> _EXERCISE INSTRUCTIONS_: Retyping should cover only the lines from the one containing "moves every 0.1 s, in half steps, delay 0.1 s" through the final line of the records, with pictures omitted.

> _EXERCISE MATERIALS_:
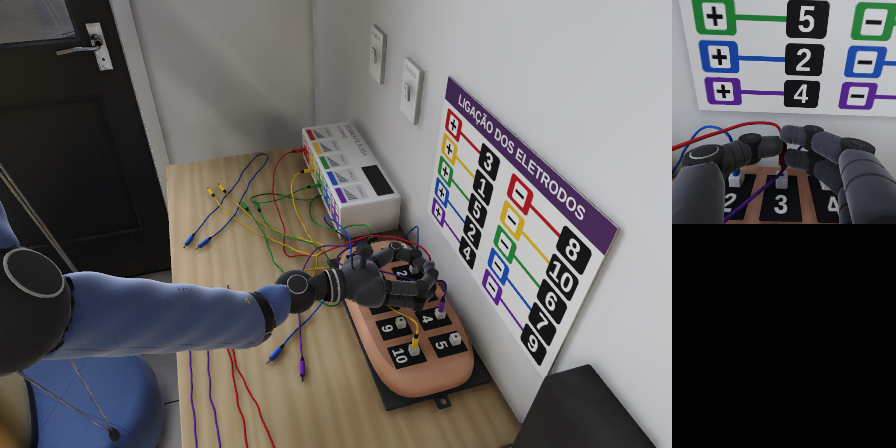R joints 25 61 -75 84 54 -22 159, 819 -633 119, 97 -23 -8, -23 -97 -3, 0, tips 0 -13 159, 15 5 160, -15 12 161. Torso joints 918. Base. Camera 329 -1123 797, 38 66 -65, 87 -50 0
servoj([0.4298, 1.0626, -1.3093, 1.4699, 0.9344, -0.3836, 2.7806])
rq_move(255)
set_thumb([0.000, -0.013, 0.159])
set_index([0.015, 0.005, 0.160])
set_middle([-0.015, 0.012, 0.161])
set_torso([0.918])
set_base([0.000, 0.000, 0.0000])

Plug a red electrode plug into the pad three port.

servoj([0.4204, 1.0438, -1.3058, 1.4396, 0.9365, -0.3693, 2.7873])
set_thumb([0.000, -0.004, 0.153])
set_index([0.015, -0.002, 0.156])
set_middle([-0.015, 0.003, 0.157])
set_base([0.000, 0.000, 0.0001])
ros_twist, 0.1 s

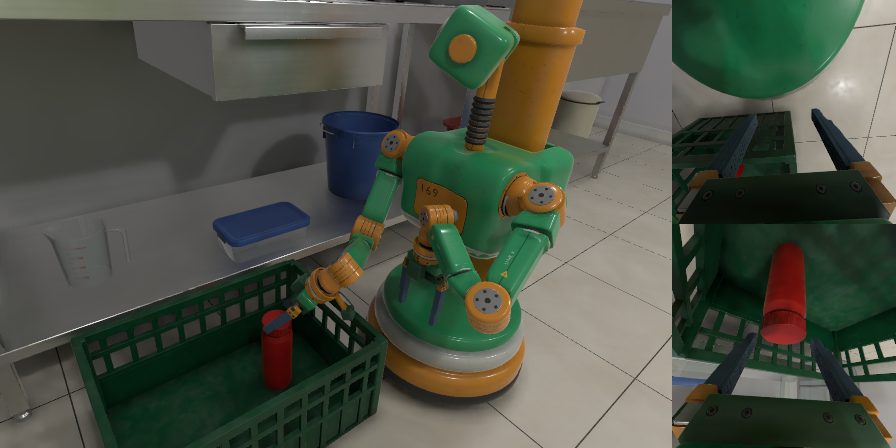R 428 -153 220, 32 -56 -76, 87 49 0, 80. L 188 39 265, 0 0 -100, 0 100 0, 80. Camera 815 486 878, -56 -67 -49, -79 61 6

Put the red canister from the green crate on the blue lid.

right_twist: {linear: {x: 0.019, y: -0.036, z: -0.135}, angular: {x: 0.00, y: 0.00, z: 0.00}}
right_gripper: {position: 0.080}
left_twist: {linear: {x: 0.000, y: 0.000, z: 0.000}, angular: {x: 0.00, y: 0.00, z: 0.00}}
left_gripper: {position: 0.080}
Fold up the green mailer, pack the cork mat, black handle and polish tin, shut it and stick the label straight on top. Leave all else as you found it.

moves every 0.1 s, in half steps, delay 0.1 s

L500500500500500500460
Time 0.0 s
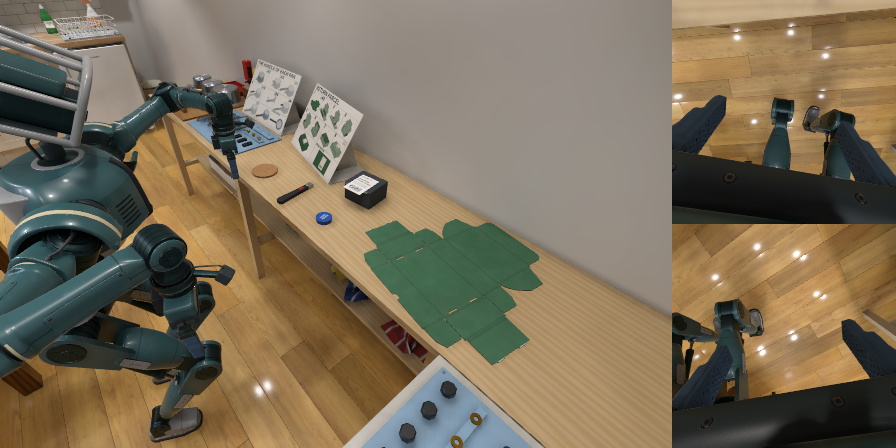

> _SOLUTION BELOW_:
moves every 0.1 s, in half steps, delay 0.1 s

L500500500500500500460
Time 0.0 s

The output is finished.